Information and appreciation of Križanić as a music theorist date back to the 19th and early 20th centuries, both in international (F.-J. Fétis, R. Eitner) and Croatian lexicography and music historiography (I. Kukuljević Sakcinski, V. Jagić, F. Rački, V. Klaic, M. Breyer, B. Širola, J. Andreis, A. Vidaković, I. Golub).
The crucial musicological question concerning Križanić reads: how and why such a personality, dealing throughout his life both intellectually and existentially with history, linguistics, theology, economics and politics, did occupy himself with music?
His musical output was created in two separate contexts: firstly, during his Roman period in the second half of the 1650s, and secondly, during his Russian-Siberian period, some ten to twenty years later.

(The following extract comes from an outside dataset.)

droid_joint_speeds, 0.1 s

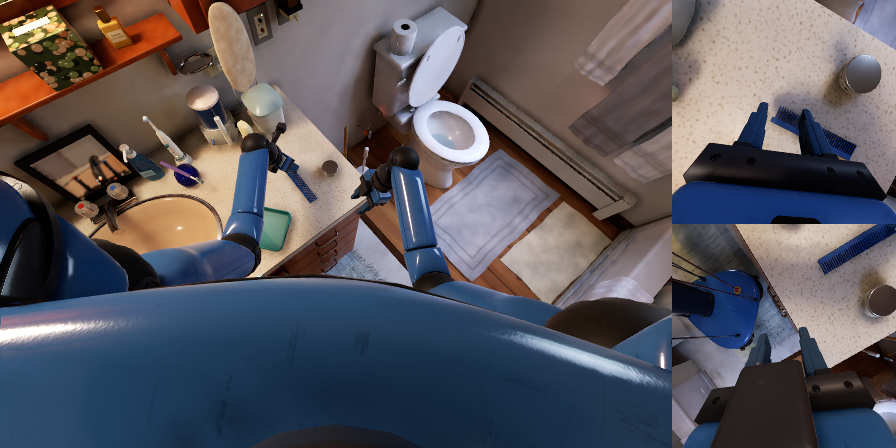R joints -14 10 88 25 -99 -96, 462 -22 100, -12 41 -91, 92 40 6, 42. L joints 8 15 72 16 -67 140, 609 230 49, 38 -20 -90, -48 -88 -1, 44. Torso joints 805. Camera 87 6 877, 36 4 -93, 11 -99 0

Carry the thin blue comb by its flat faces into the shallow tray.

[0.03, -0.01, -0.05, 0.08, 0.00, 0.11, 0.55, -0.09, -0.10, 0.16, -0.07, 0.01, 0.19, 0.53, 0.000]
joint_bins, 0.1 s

In the Roman group of texts Križanić obviously wanted to prove his intellectual and social surrounding his level of insight into problems of music, and to improve and facilitate the techniques and practice of composing, reading and performing music. In Asserta musicalia he discussed in 20 'assertions' or propositions a series of musico-theoretical and musico-aesthetical problems. In the main part of Nova inventa musica or Tabulae nouae, exhibentes musicam Križanic exhibited 30 complicated graphical drawings, dealing with the problem of the classification of consonances and proposing a kind of 'equal temperament'. In Novum instrumentum he offered instructions for a device (never to be discovered afterwards) intended for 'miraculously easy way of composing songs'. For the time being we do not know whether Križanic himself was an unrealized composer, a would-be teacher of contemporary music or adviser to Pope Alexander VII concerning his bull of 1657 on music.

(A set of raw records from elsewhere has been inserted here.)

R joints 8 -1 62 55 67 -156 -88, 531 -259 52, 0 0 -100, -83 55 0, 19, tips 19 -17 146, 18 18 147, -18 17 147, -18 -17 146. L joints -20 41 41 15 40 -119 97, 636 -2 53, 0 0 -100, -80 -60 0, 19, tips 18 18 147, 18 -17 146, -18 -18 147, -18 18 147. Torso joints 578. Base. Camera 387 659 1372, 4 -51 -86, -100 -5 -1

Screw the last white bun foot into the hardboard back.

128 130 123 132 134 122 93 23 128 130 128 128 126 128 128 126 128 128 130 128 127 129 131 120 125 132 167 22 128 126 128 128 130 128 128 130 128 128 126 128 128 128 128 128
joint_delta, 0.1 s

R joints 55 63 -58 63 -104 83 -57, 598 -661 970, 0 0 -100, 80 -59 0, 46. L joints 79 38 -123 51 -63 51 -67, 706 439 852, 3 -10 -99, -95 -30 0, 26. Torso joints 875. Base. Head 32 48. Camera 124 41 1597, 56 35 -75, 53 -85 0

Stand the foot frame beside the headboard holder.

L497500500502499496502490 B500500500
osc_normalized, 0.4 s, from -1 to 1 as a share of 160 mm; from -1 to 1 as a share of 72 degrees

The Russian group of writings consist of a text is entitled 'Haeresis Politica 16. De Musica', and of a chapter entitled 'O cerkovnom penju'. In the first, Križanić discusses various aspects of music making in ancient Greeks and Romans, as well as in modern nations such as Italians, Spaniards, Turks, Croats, Serbs, Czechs, Poles, Hungarians, etc. Križanić considered the sole purpose for the existence of music to be pleasure, joy and the oblivion of troubles, and all other concepts and beliefs to be mere misconceptions. The most interesting fragments deal with the variety of European national musics, offering some directives in what to keep and what to change in contemporary Russian musical life. The second manuscript deals with a delicate issue on changes and reforms in Russian Orthodox church singing.

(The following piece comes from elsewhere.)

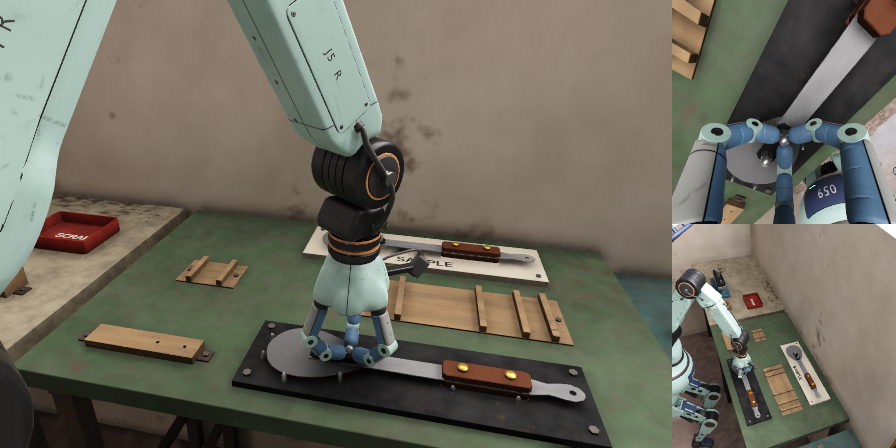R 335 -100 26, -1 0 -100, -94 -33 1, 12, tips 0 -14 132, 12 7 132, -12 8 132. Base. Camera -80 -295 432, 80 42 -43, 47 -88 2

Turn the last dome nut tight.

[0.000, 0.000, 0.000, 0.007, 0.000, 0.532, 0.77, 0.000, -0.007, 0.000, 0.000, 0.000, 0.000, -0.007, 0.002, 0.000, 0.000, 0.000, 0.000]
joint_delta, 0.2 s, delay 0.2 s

Thus it can be stated that Roman and Russian sets of Križanić's texts differ considerably, one dealing mostly with music theory and aesthetics, and the other with ethnographic and sociological aspects of music. Both orientations were probably dictated by the particular and differing socio-cultural determinants effective in Rome and Russia, and Križanić's manoeuvring within these two cultural circles. However, there exist also unifying aspects in his musical thought at large, recognizable in his general attitude towards music and in his principal orientation to actively participate in religious and social politics of his time.